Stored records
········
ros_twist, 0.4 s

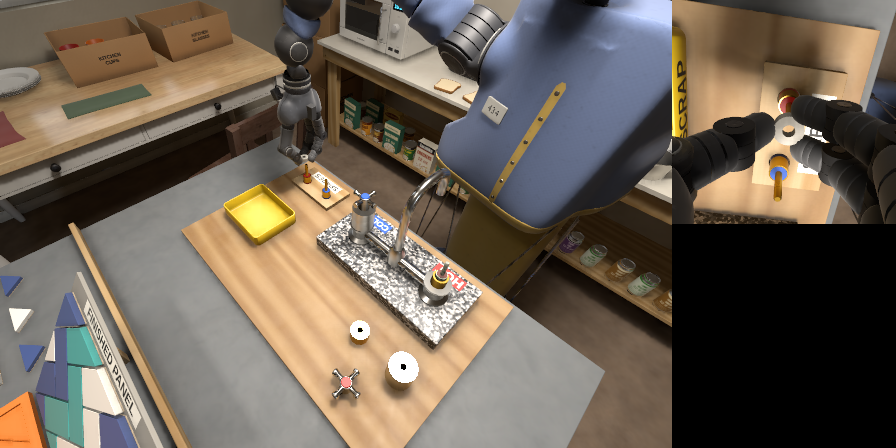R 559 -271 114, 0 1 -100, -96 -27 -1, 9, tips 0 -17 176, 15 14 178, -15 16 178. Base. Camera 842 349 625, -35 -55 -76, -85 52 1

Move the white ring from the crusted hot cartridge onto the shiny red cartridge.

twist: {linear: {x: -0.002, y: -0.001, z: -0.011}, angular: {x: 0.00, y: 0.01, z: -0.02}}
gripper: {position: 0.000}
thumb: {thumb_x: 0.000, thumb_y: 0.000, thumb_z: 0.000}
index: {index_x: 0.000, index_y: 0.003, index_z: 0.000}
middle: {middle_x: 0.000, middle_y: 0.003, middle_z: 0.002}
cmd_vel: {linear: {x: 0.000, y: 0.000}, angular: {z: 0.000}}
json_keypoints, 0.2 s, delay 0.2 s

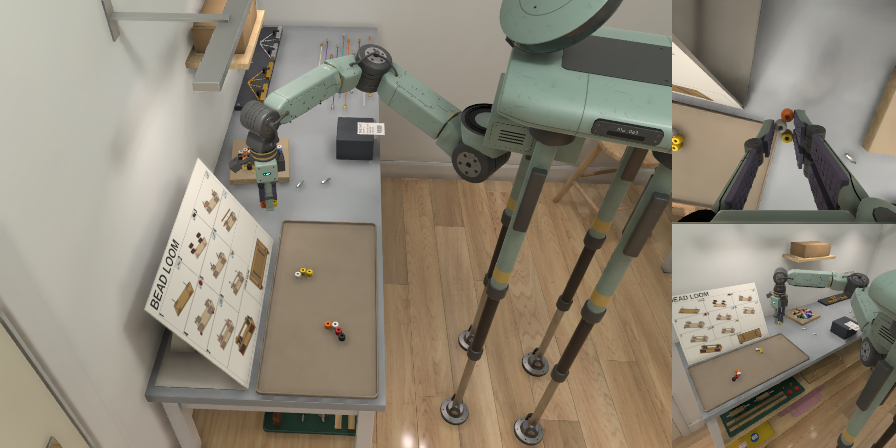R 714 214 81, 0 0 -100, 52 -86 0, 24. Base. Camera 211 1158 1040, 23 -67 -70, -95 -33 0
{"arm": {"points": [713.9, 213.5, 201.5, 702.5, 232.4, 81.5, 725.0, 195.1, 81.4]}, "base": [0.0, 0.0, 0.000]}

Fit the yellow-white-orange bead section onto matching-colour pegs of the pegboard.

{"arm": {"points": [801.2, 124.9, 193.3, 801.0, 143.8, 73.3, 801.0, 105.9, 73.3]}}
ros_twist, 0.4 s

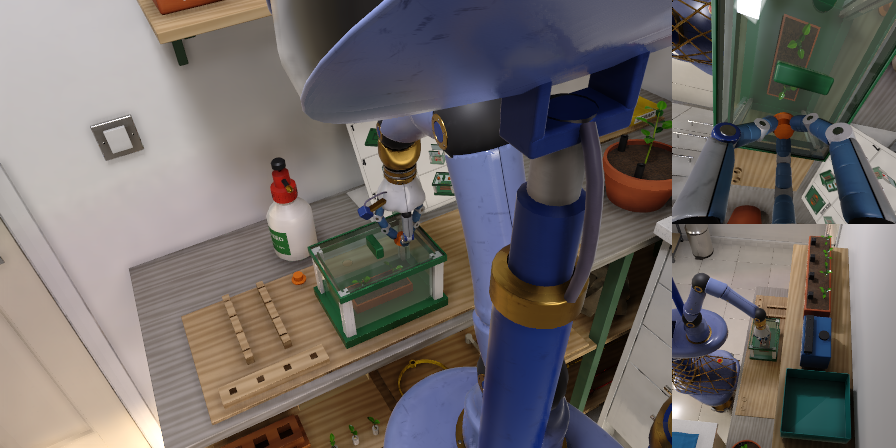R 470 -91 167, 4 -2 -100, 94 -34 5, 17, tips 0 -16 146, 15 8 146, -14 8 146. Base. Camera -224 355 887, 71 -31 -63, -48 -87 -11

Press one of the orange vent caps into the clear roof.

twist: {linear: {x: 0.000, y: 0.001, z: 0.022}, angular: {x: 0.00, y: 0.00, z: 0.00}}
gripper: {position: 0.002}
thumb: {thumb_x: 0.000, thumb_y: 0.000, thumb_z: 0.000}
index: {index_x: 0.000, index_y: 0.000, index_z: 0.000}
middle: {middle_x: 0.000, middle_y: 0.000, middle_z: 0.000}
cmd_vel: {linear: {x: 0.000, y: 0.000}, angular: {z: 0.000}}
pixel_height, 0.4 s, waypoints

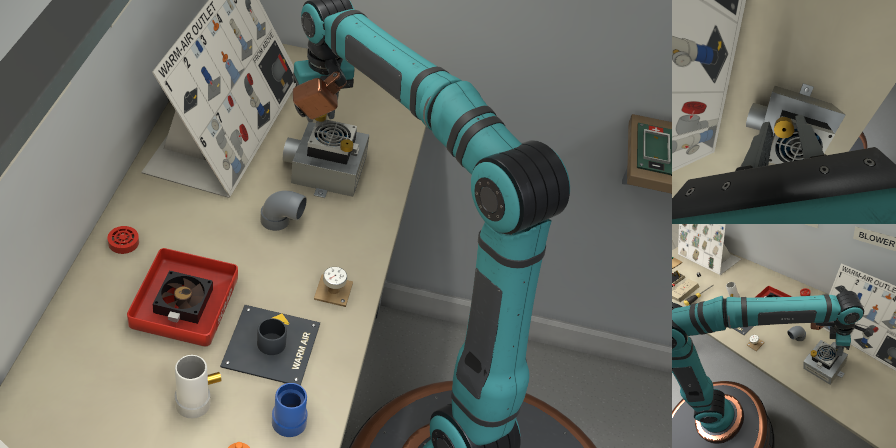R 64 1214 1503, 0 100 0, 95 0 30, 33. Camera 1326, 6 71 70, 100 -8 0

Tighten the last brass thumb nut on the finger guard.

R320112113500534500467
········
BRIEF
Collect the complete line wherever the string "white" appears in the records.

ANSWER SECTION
Move the white ring from the crusted hot cartridge onto the shiny red cartridge.
Fit the yellow-white-orange bead section onto matching-colour pegs of the pegboard.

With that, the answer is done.